DİN VE TOPLUMLAR

Toplumlar din üzerinden neden kolayca yönlendirilebiliyorlar?

Din, tarih boyunca toplumların kültürel, sosyal ve siyasi yapısının şekillenmesinde önemli bir rol oynamıştır. İnsanın inanç ihtiyacı, manevi rehberlik arayışı ve duygusal bağ kurma gereksinimi, dini önemli bir toplumsal güç haline getirmiştir. Bu nedenle, din üzerinden çeşitli yönlendirmelerin yapılması da sıkça görülmektedir.

İnanç sistemleri, bireylere yaşamın anlamı, ölüm ve ahiret gibi konularda açıklamalar sunarak manevi bir zemin sağlar. Bu manevi bağ, insanların güçlü bir güven duygusu hissetmelerine yardımcı olur. Dolayısıyla, din adamlarının ve dini liderlerin söyledikleri, pek çok kişide sorgusuz kabul görebilir. Eğer bu söylemlerde bulunan insanlar, kamil derecede gerçek ve doğru bilgilere sahip değilseler, toplumlar sosyal alanda sıkıntı yaşarlar.

Birçok toplum, tarih boyunca dini kurumlarca şekillendirilmiş eğitim, hukuk ve sosyal normlara sahiptir. Bu köklü yapı, dini kurumların ve dini söylemlerin toplum nezdinde meşruiyet kazanmasını kolaylaştırır. Böylece siyasi veya sosyal bir hareket, dini referanslarla desteklenerek daha kolay taban bulabilir. Yakın siyasi tarihimizde bununla ilgili yaklaşımların var olduğu hepimizin hafızalarındadır.

Din, çoğu zaman belirli kuralları ve itaat kültürünü beraberinde getirir. Örneğin ibadet şekilleri, ahlaki normlar ve toplumsal roller çoğu dinde detaylıca tanımlanır. Bu itaat kültürü, liderlerin yönlendirmelerine karşı çıkışın daha az olmasını ve sorgulamadan benimsenmesini sağlayabilir.

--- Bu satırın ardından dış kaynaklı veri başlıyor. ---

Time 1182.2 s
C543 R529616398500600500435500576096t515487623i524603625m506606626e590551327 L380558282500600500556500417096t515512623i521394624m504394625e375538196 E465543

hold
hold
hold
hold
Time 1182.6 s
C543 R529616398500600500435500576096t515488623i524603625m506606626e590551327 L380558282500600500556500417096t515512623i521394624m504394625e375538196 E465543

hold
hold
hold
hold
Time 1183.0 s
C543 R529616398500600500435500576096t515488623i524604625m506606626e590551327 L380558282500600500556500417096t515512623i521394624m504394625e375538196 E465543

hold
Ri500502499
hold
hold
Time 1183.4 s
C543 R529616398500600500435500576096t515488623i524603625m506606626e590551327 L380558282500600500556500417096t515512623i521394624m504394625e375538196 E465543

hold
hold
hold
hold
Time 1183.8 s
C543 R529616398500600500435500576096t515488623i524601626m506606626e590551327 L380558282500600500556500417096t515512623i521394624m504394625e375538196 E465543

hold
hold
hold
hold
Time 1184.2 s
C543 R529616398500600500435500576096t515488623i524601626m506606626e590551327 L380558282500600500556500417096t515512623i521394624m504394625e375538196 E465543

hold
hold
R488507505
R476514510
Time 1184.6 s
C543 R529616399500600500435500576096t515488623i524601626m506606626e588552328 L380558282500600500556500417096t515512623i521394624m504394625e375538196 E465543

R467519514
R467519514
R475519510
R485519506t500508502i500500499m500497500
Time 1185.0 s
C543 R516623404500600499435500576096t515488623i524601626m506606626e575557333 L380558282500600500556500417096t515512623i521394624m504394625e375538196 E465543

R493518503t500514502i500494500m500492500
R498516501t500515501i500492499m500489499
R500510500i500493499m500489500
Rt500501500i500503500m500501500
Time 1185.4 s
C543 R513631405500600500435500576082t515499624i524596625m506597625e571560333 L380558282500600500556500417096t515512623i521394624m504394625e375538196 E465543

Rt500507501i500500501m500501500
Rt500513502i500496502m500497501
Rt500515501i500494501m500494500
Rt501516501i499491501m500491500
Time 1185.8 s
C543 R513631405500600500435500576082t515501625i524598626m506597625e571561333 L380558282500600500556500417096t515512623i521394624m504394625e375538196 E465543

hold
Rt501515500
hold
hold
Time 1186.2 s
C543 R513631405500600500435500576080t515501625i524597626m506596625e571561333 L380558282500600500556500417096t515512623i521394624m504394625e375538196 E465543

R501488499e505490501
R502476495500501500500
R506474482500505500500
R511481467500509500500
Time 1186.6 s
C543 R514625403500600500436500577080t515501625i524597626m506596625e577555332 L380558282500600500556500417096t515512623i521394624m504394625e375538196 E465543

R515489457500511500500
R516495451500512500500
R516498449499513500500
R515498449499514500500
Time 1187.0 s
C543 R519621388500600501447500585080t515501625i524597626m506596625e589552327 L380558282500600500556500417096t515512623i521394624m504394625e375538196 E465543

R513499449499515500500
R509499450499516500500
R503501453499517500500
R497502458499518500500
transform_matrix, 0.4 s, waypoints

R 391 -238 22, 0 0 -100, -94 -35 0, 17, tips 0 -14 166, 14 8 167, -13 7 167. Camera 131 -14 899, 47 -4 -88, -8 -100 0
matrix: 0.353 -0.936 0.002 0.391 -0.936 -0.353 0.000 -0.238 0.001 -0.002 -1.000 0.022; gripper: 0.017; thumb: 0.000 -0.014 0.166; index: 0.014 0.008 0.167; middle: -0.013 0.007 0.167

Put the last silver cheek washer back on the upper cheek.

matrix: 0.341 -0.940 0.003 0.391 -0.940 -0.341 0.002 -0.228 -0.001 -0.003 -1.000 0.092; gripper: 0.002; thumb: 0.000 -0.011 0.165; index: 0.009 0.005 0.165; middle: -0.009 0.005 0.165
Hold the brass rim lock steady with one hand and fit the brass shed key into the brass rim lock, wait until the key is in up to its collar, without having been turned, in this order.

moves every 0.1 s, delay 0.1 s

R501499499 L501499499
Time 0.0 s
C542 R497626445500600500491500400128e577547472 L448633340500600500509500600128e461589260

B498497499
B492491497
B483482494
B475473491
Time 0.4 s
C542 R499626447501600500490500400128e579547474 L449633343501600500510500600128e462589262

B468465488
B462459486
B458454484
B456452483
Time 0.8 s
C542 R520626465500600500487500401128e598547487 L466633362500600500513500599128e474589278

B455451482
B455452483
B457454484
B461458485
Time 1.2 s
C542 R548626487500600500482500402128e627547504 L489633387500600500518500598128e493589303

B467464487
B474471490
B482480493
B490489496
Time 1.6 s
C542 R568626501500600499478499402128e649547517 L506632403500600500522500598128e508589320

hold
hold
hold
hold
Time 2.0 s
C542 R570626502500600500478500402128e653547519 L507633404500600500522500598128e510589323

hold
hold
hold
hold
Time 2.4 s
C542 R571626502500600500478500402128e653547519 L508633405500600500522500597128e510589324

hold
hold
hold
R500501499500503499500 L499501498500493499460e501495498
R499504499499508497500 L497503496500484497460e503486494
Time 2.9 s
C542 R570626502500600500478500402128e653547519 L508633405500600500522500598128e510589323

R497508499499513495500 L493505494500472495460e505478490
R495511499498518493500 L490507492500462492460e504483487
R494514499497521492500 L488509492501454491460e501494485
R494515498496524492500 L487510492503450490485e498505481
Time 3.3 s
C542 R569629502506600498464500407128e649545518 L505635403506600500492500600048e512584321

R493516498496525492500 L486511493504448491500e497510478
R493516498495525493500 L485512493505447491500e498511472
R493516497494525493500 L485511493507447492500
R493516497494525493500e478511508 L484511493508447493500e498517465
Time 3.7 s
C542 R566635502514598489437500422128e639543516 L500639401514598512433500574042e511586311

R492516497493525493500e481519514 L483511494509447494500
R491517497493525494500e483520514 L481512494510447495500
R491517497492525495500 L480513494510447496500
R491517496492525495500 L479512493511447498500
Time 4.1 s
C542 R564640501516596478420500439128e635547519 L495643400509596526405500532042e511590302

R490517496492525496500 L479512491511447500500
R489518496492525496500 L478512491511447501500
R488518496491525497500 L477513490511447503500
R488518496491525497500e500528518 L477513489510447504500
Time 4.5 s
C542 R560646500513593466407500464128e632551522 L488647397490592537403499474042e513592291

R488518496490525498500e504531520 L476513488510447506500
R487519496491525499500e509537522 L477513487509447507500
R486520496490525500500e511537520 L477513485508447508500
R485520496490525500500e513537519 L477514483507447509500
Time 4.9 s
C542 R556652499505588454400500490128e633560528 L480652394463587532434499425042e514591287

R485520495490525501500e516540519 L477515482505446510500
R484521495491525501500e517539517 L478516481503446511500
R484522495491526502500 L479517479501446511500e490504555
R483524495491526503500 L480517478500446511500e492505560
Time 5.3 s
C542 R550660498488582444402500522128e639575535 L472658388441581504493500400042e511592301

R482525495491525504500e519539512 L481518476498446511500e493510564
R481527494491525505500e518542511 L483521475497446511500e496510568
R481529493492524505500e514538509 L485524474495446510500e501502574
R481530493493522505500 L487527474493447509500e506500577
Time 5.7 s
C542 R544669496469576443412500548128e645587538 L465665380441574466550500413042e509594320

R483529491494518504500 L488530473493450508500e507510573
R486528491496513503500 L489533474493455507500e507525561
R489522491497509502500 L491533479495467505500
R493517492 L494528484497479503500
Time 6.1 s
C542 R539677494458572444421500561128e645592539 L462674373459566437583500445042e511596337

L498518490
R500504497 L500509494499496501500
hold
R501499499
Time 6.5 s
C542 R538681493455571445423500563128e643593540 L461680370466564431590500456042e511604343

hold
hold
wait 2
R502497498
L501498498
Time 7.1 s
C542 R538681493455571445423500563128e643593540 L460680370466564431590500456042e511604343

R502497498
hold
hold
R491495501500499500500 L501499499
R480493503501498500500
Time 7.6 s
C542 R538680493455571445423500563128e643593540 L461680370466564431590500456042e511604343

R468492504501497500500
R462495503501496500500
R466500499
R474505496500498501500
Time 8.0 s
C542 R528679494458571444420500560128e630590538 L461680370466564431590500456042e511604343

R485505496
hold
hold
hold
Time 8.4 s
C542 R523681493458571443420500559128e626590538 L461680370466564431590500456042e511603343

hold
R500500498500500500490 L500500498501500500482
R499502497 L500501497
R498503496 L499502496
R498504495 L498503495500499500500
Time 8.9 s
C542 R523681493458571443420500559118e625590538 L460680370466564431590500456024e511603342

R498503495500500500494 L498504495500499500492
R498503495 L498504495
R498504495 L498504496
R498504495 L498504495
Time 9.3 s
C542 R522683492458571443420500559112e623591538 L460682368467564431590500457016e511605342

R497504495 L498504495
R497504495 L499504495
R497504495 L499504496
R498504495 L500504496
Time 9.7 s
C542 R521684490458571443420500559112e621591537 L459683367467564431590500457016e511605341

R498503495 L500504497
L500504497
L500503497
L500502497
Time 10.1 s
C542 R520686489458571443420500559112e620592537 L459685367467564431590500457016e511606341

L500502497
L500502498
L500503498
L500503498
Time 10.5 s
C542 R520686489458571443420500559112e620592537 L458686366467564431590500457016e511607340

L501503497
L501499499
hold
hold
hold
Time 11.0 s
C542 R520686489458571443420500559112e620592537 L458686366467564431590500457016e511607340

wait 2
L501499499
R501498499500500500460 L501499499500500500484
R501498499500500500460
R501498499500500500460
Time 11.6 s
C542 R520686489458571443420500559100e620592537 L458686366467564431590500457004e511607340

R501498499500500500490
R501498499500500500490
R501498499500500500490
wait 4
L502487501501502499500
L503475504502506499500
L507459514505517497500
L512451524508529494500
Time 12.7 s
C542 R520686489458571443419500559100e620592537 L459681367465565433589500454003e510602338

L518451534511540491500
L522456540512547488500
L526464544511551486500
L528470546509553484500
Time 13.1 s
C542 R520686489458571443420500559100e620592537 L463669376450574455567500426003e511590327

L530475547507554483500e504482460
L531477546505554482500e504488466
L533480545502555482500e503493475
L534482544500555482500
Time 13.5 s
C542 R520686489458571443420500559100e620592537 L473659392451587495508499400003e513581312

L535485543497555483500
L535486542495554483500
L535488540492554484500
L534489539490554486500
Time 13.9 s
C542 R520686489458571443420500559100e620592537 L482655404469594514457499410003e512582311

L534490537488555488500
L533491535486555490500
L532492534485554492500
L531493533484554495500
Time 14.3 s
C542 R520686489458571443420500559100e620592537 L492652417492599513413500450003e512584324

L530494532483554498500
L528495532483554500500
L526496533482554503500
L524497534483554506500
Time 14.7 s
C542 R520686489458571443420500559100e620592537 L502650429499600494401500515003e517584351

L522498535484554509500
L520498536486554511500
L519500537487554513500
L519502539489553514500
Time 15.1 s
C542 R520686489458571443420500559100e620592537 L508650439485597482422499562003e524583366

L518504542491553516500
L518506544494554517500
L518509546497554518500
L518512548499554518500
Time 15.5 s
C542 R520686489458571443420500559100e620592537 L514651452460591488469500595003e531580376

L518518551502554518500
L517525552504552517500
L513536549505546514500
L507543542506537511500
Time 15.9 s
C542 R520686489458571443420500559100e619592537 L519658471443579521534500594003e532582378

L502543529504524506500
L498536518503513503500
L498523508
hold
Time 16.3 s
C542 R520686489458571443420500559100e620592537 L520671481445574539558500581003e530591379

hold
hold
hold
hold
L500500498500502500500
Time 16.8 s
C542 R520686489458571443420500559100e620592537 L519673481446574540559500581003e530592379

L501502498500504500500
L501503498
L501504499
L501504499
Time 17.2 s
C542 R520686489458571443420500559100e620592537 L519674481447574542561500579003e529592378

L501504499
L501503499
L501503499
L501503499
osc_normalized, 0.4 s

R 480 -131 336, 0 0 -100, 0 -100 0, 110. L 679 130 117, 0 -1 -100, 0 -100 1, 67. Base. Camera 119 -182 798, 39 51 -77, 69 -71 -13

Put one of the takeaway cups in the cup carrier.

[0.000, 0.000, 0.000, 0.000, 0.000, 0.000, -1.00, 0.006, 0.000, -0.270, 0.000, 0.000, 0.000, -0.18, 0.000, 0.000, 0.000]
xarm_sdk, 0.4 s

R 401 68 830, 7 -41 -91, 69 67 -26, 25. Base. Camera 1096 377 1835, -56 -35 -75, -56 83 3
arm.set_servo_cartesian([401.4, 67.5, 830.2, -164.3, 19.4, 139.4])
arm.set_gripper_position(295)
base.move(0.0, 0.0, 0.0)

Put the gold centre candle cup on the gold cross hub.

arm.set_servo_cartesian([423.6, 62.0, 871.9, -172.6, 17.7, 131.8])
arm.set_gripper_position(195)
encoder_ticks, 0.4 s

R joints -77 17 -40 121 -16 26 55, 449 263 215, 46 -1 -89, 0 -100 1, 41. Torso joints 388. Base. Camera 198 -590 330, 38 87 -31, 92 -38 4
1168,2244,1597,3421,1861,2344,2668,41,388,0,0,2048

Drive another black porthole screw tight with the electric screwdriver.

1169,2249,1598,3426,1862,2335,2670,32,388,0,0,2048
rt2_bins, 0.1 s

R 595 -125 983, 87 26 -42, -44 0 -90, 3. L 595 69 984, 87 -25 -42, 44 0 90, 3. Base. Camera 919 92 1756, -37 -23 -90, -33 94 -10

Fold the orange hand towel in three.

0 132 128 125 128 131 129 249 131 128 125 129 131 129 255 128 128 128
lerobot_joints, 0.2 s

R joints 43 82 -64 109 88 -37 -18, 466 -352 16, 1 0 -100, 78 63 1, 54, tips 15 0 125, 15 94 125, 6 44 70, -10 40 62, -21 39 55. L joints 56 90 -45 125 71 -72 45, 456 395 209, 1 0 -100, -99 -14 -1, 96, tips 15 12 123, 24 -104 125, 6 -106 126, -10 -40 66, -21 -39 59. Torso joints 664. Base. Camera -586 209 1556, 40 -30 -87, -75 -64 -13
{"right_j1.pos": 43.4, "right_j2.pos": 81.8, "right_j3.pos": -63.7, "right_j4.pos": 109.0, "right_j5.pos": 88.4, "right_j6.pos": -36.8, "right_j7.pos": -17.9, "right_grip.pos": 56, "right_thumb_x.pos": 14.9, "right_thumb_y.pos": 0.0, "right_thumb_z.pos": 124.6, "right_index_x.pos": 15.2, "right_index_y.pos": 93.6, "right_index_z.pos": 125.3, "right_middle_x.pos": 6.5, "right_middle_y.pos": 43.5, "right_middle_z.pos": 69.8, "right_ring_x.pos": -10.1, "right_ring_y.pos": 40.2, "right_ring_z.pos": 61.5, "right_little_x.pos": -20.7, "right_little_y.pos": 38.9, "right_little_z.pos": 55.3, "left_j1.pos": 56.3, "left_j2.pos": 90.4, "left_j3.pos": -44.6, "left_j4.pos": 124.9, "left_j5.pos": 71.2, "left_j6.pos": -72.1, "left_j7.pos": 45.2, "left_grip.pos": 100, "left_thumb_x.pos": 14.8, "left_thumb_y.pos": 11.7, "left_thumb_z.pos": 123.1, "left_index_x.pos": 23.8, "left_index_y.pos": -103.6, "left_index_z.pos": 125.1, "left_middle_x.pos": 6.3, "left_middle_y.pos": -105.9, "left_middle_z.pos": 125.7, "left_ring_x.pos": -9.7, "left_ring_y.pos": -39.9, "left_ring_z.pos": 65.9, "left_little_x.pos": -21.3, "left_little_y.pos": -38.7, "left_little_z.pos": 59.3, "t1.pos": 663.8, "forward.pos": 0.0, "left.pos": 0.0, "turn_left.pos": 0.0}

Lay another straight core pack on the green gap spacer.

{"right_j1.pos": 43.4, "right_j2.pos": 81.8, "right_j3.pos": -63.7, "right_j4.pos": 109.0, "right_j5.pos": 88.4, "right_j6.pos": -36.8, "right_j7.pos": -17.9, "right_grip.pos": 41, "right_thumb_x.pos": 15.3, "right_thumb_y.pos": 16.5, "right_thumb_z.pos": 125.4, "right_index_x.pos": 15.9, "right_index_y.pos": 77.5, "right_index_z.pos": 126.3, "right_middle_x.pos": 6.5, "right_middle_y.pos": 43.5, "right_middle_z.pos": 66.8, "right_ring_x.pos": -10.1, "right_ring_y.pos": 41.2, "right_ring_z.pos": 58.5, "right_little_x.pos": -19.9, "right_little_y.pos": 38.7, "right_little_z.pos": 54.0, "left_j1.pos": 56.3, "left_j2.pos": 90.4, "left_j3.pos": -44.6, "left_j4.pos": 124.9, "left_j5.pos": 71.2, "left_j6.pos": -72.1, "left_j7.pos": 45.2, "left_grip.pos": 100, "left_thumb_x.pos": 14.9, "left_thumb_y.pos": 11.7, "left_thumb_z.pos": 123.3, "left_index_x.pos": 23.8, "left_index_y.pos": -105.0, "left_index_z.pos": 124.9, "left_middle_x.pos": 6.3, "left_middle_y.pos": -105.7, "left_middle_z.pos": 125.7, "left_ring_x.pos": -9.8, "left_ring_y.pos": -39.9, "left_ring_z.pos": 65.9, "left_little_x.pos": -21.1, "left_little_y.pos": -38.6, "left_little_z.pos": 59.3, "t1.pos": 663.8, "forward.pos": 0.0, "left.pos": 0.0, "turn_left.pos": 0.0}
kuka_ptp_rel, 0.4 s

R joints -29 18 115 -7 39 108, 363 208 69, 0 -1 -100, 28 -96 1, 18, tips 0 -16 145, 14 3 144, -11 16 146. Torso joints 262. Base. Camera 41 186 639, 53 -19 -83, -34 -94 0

Tarihte ve günümüzde bu görüşü doğrulayan bir çok uygulama vardır .

Dinin temelinde, “ödül ve ceza” kavramları sıkça vurgulanır. İyilik yapmanın mükâfatı, kötülük yapmanın ise cezalandırılacağı fikri, bireyin davranışlarının şekillenmesinde güçlü bir araçtır. Sosyal psikoloji araştırmaları, korku ve umut duygularının insanların yönlendirilmesinde oldukça etkili olduğunu gösterir. Bu duygular, özellikle kriz dönemlerinde daha da güçlenir.

Tarih boyunca dinin siyasette kullanıldığı birçok örnek görülmüştür. Siyasi liderler, meşruiyet kazanmak veya kitleleri seferber etmek için dini söylemlere başvurabilirler. Amerika da İncil’in, Türkiye de Kur’an’ın zaman zaman, siyasilerce seçim meydanlarında havaya kaldırılıp atıfta bulunulması bundandır,

Yapılan araştırmalar, özellikle ekonomik ya da siyasi kriz dönemlerinde, din üzerinden yapılan propagandaların daha etkili olduğunu ortaya koymaktadır. Mesela; faiz konusunda; “Nas var size ne oluyor” söylemi, büyük ekonomik zorluklar içerisinde olan halkımızı, inançlarından dolayı eleştiri hakkından mahrum bırakmış ancak bu sözle perdelenmek istenen ekonomik sıkıntılar artarak devam etmişti.

Toplumlar, dinin getirdiği manevi ve kurumsal güce büyük önem atfeder. Bu durum, dini söylemlerin kitleler üzerinde etkili olmasını kolaylaştırır. Din, bireyin duygusal dünyasına ve sosyal kimliğine hitap ettiği için, din üzerinden yönlendirme yapmak zaman zaman hem toplumlar hem de liderler için etkili bir yöntem haline gelebilmektedir.

Tarihi yaşanmışlıklardan ve dini gerçekliklerden yola çıkarak adımlarımızı atarsak, toplumsal problemlerimiz daha da azalacaktır. Dinin emrettiği akıl kullanımı ve ilim yapma ile de çağdaş dünyadaki yerimiz sağlamlaşacaktır,

Bu gerçeği ve fırsatı, günübirlik kısa siyasi kazanımlarımız için feda etmemeliyiz. Yoksa hesap günü bunun hesabı istenecektir, unutmayalım.